Cuando el último rayo del crepúsculo
la roca apenas acaricia y dora,
retuerce el Cristo músculo por músculo
y parece que llora.
Para que así se turbe o se conmueva,
¿verá, acaso, algún crimen no llorado
con que Temaca lleva
tibia la fe y el corazón cansado?
¿O será el poco pan de sus cabañas
o el llanto y el dolor con que lo moja
lo que así le conturba las entrañas
y le sacude el alma de congoja…?
Quien sabe, yo no sé. Lo que sí he visto,
y hasta jurarle con mi sangre puedo,
es que Dios mismo, con su propio dedo,
pintó su amor por dibujar su Cristo.
III
¡Oh mi roca…!
la que me pone con la mente inquieta,
la que alumbró mis sueños de poeta,
la que, al tocar mi Cristo, el cielo toca!
Si tantas veces te canté de bruces,
premia mi fe de soñador, que has visto,
alumbrándome el alma con las luces
que salen de las llagas de tu Cristo.
Oh dulces ojos, ojos celestiales
que amor provocan y piedad respiran;
ojos que, muertos y sin luz, son tales
que hacen beber el cielo cuando miran.
Como desde la roca en que os he visto,
de esa suerte,
en la suprema angustia de la muerte
sobre el bardo alumbrad, Ojos de Cristo.
DAVID ESCOBAR GALINDO
Todos los minutos llevan a este día
El viejo Patriarca,
que todo lo abarca,
se riza la barba de príncipe asirio…
Herrera y Reissig
que todo lo abarca,
se riza la barba de príncipe asirio…
Herrera y Reissig
El
vuelo de las gaviotas -silencioso y perfecto-
Me hizo sentir por vez primera el gozo agudo -casi aroma recóndito-
de la inmensidad;
Supe allí que lo inmenso es la categoría interior de cada uno de los minutos,
Antesala de infinitud que puede ser el amor o la muerte,
Graciosas florescencias de este agitado vilo de la sangre.

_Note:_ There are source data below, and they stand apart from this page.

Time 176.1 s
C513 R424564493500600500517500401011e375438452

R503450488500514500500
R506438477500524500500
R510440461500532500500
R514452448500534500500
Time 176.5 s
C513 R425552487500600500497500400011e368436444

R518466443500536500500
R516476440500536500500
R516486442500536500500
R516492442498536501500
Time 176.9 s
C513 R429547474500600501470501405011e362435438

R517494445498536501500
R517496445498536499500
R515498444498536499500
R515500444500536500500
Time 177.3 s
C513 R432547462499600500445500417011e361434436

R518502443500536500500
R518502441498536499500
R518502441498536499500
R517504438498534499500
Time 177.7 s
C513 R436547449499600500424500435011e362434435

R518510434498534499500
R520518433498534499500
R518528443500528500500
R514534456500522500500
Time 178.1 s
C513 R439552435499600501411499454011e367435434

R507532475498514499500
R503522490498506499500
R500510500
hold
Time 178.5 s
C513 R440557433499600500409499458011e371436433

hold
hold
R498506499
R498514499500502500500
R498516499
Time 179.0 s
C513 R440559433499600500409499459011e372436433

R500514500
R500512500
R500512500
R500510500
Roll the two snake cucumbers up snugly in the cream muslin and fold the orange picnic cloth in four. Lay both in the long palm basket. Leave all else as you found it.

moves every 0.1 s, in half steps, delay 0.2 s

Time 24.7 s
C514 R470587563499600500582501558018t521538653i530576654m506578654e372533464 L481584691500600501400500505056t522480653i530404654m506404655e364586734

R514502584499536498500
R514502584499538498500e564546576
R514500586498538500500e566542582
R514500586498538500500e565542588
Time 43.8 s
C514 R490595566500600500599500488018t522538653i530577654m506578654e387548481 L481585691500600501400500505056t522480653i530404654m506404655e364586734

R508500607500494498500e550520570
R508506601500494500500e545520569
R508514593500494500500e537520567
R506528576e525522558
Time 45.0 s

Y lentamente me fui acercando al mar que sopla día y noche,
Con los ojos oscurecidos por el pulso devorador del más íntimo verde,
Respirando la luz como una esencia histórica, fruto diluido de los actos
de amor que a todos nos preceden,
Desde todos los rumbos de la sombra plural, sentida y encarnada,
Que alumbra con su música las soledades de nuestros instintos;
Y esto -dicen los entendidos- es la nostalgia de la generación,
El sabor que desgasta la lengua al entreabrir los ojos mientras llueve
sobre los suaves huesos del zodíaco.
Pero no quiero parecer un deudo: la alegría de regresar de un viaje incógnito me produce un orgasmo
Igual que la conciencia de navegar por época tan llena de semejantes ofendidos;
Placer y dolor en alternancia de sístole y diástole,
Hasta que de tanto pensar el existir se alimenta de sus propias
espumas,
Perfecto mar de áspera transparencia.
¿Será visible mi cara entre los alambres de una conversación
vanamente esperada?
Lo único que puedo afirmar es el origen de mi pulso,
Su desembocadura rigurosa,
Y desde aquí, desde la negación de la nada,
Desde el azogue de las instrucciones,
Pensando de repente en los brazos alzados de una mujer que vuela llameando hacia mi pecho de piedra sofocada,
Desde aquí se levantan los ojos que iluminan la intimidad del propio ser lanzado al mundo
con sólo un par de rígidas tijeras,
como si nadie velara en secreto
y la vida por fin tuviera nombre, y se llamara vena, prisa, luna,
estupor de la blanca saliva,
destino -la palabra que ya no existe en las tesis doctorales-.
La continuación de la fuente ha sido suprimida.